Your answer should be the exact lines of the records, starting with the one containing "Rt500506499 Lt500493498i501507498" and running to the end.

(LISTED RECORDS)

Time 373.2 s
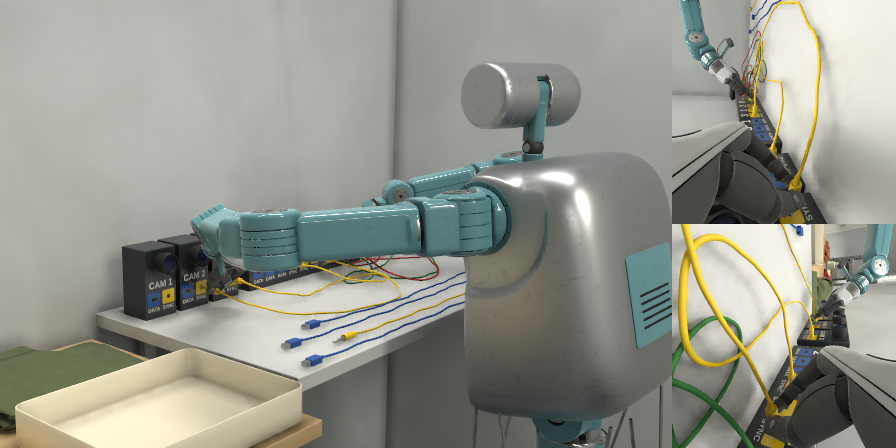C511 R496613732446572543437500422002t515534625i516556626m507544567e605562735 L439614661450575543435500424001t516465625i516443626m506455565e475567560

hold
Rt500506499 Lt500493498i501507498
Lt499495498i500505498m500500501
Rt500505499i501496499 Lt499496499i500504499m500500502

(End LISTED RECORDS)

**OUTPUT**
Rt500506499 Lt500493498i501507498
Lt499495498i500505498m500500501
Rt500505499i501496499 Lt499496499i500504499m500500502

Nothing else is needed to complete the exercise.